江宴端坐于战马之上,居高临下地俯视着九天玄女。那一瞬,仿佛回到了千年前的那日——九天玄女从天而降,将他从狼族的危险中救出,那时的她,亦是如此高高在上。
如今,角色颠倒,他以同样的姿态面对她,心中却无半分敬畏,唯有冷意与轻疑。
“是你。”
“是我。”
“为何挡朕去路?”
“老友皆已离去,思来想去,唯有你还在。可否耽误你片刻,与我叙叙旧?”
江宴率领大军前行,若不给神明几分薄面,未免显得过于狂妄。
他沉吟片刻,翻身下马,将缰绳交给身旁的将士,淡淡道:“跟着。”
狐岐山的黄昏,天边染上金红,山雾与余晖交织,似轻纱笼罩。远山轮廓柔和,如沉睡巨兽。
二人漫步在雾中。后面还跟着军队。
“初见你时,你不过是个稚嫩孩童,身形单薄,却已敢孤身闯入银月狼族的巢穴,胆识过人。你深知如何在绝境中求得神明庇佑,借神之力脱困。你太懂得如何利用人性,将事实扭曲为己所用。你这般非人的胆识与魄力,注定成为万人之上,执掌天下。”
“能得神明青睐,朕之荣幸。”
江宴神色淡漠,只是一味地应付。
“你可还记得银月狼族的那只幼狼?”
“……孤影。”
“它因信任你,导致族群惨遭屠戮,浸染了人族的戾气,化作永夜森林中最残暴的妖。最终,还是魔尊炽幽将它驯服。”
“……”
“若非你的出现,它的族群本应在永夜森林中代代繁衍,过着最朴实的生活。
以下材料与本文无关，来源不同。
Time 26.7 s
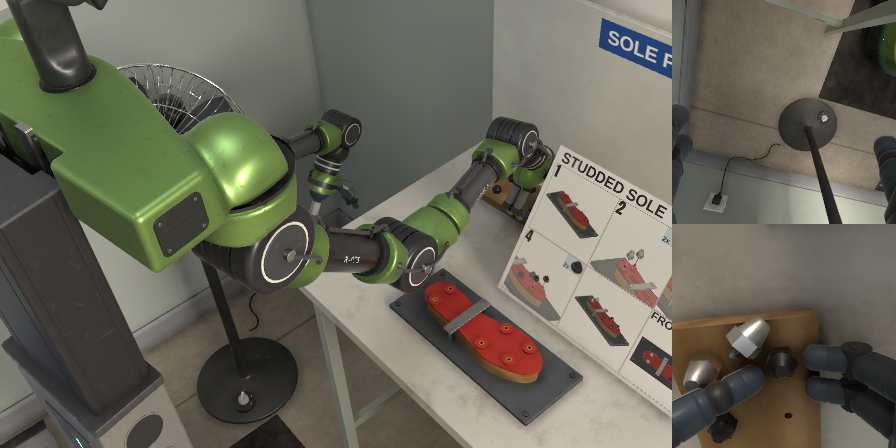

所以……”
“所以,当年您不该心软,应当将它一并铲除。”
玄女淡淡道:“错的确在我。是我因你是人族,对你一味仁慈与纵容,才酿成了银月狼族的悲剧。如今,那恶果终究也落在了我头上。正因如此,我才明白——当日种下的祸根,今日理应由我来终结。”